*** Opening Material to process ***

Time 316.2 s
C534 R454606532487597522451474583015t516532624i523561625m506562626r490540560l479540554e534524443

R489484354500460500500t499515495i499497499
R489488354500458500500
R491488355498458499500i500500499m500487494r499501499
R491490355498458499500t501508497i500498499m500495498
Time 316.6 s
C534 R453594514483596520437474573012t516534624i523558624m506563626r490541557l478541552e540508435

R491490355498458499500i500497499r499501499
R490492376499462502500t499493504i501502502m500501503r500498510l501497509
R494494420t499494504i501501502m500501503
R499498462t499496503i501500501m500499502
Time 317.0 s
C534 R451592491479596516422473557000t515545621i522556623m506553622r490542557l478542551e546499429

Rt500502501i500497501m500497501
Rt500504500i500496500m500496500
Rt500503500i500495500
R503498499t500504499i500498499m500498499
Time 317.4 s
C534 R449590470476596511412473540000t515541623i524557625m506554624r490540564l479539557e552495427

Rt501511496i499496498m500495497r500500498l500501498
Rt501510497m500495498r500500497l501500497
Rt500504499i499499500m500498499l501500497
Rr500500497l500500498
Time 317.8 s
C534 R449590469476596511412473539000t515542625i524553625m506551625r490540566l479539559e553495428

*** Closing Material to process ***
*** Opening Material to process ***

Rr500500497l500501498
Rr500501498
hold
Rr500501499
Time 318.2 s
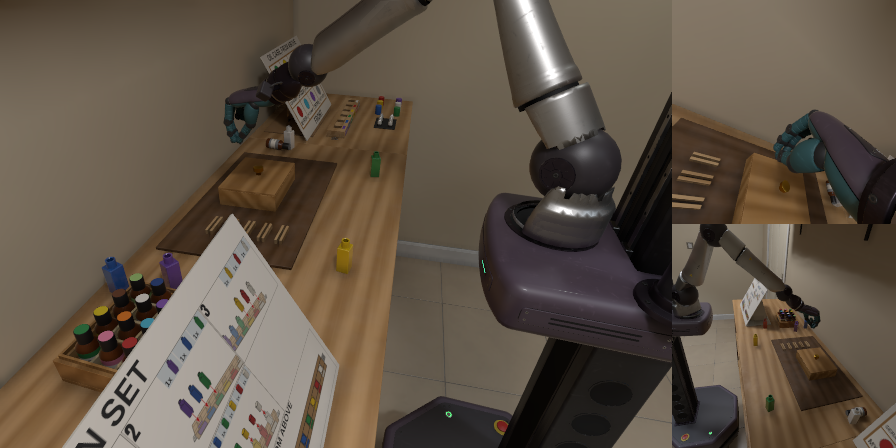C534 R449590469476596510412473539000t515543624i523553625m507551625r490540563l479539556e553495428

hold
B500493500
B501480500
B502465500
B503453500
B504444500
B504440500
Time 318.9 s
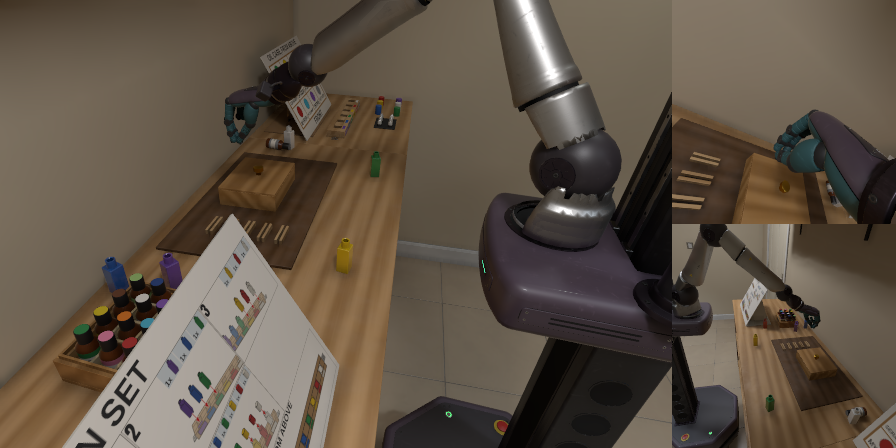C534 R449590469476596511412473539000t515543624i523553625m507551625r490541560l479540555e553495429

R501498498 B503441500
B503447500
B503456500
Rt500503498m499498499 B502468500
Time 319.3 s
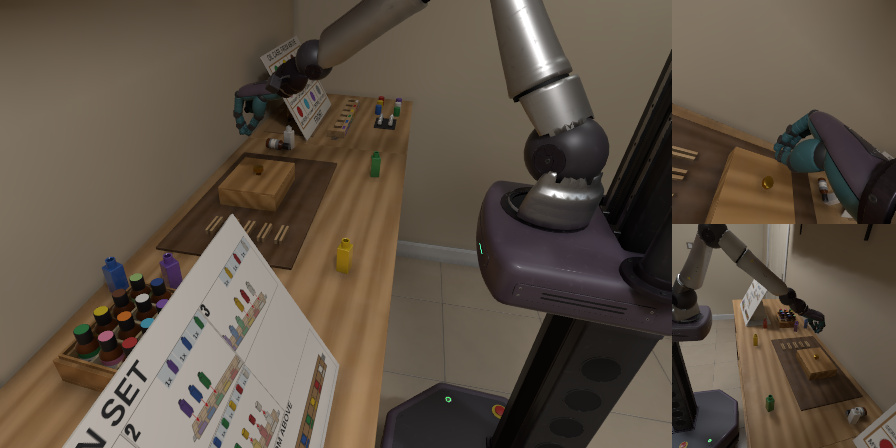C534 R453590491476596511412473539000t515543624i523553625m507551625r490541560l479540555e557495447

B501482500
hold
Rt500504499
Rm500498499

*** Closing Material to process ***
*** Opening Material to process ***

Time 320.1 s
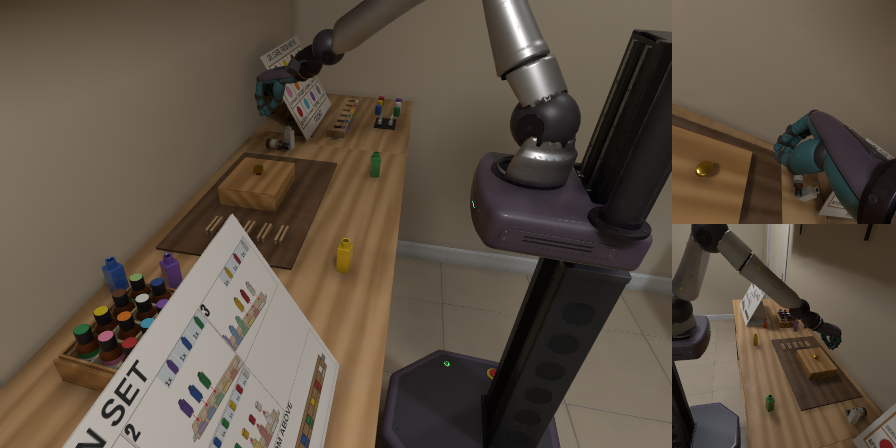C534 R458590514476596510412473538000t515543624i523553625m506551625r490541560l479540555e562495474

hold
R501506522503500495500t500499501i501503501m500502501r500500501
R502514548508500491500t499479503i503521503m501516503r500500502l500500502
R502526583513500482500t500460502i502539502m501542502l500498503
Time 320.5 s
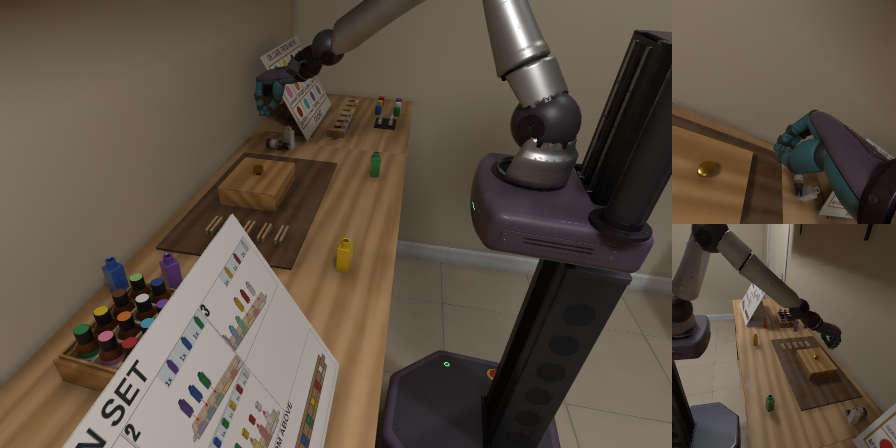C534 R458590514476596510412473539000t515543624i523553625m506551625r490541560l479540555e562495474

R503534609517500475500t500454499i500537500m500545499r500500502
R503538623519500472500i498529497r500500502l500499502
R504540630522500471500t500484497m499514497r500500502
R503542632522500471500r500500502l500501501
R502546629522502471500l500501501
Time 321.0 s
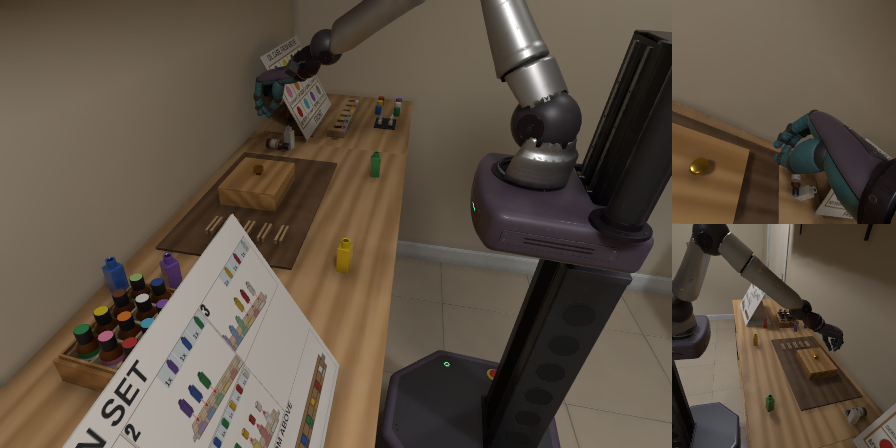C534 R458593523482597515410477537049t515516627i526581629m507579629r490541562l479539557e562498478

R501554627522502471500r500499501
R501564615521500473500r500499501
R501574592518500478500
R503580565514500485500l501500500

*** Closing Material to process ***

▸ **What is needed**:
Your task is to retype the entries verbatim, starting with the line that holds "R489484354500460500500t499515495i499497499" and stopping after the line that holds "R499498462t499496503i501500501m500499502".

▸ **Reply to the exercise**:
R489484354500460500500t499515495i499497499
R489488354500458500500
R491488355498458499500i500500499m500487494r499501499
R491490355498458499500t501508497i500498499m500495498
Time 316.6 s
C534 R453594514483596520437474573012t516534624i523558624m506563626r490541557l478541552e540508435

R491490355498458499500i500497499r499501499
R490492376499462502500t499493504i501502502m500501503r500498510l501497509
R494494420t499494504i501501502m500501503
R499498462t499496503i501500501m500499502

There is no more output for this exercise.